With level five lockdown restrictions in Ireland recently extended through Easter it would be understandable should the bloodstock community be feeling anxious. Beeby said he can assure his team is doing everything in their power to get the sales back to Kill Paddocks.
“We'll be working hand-in-glove with Brian Kavanagh and all the people at HRI and ITM and everybody in Goffs and everybody we can to ensure sales will be held in Kildare this year,” he said. “We have protocols that are ready to be enhanced, evolved and developed to ensure that we can bring in overseas buyers in a safe and compliant way. We were able for our November Foal and Breeding Stock Sales [held in December] and our December National Hunt Sale to bring in some buyers from overseas-primarily the UK in a strictly controlled way; they had to stay in one place, they had to use certain transport. And I think it went well. There were no issues with it. As long as the vaccination program continues to [progress] and this current lockdown has the desired effect, we are strongly of the belief that we can evolve those protocols and improve them so that we can invite people from overseas to come to the sales-primarily the Land Rover sale in June, so we can have British buyers in, and then looking forward to the Orby Sale, buyers from places like the U.S., Australasia and across Europe and Britain. That's why it's been important to work with Brian and HRI. We're not going to take any risks on that. Brian has been an enormous help and I cannot stress enough how much it's helped to have HRI working with us and the contacts and credibility they have with government. We've found government completely understand; they have to balance risk with economic factors and we've found them to be helpful, understanding, and proactive.”

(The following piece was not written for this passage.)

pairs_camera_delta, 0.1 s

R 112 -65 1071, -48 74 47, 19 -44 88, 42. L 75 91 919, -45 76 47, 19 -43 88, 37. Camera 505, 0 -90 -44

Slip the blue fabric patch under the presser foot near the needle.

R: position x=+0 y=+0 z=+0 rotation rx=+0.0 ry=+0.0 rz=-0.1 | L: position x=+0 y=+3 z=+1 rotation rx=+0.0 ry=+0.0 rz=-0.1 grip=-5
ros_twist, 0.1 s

“If I had to give a message to people in the business, I'd just say I'm grateful that people continue to support us,” Beeby said. “We're grateful for the fact that people have accepted we're doing our best. We had a lot of decisions to make last year and we got most of them right. I accept we probably got some of them wrong. I'm sorry for the mistakes we made but I'm grateful for the support and for the fact that people continue to believe in us. I hope we can continue to rely on their support and their belief. My line is always, 'we're nothing without the horses.' So we'd just say to Irish breeders, 'give us your horses, we'll give you everything we've got.' We have a good track record and normally we prove your trust was well-placed and we hope we can rely on it going forward.”

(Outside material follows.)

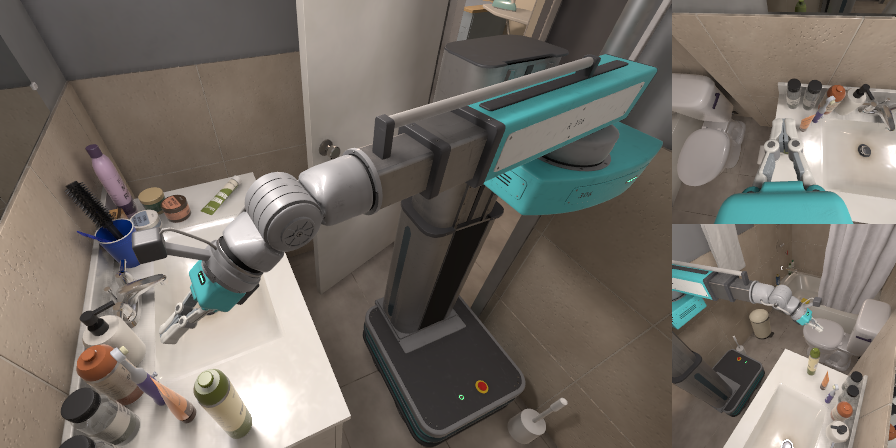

When at last live sales do return to Kildare with international participants in place, there will be possibly no one happier than Beeby.
“There was a journalist about 25 years ago, I think her name was Judith Oliver, and she said she had a nickname for me once,” he recalled. “I asked, 'what is it?' She said, 'it's “Thrilled”, because Henry Beeby is always “thrilled.”' We were going through a good run and every time I said I was thrilled with the sale. That's what I want to get back to, is being thrilled, because if we're happy it means all our clients are happy.
“I want to be back in the ring and looking people in the eye and seeing them thinking about it and listening to the horse walking around and people craning to see who is bidding. I can't wait to get back to that. That's what I live for.”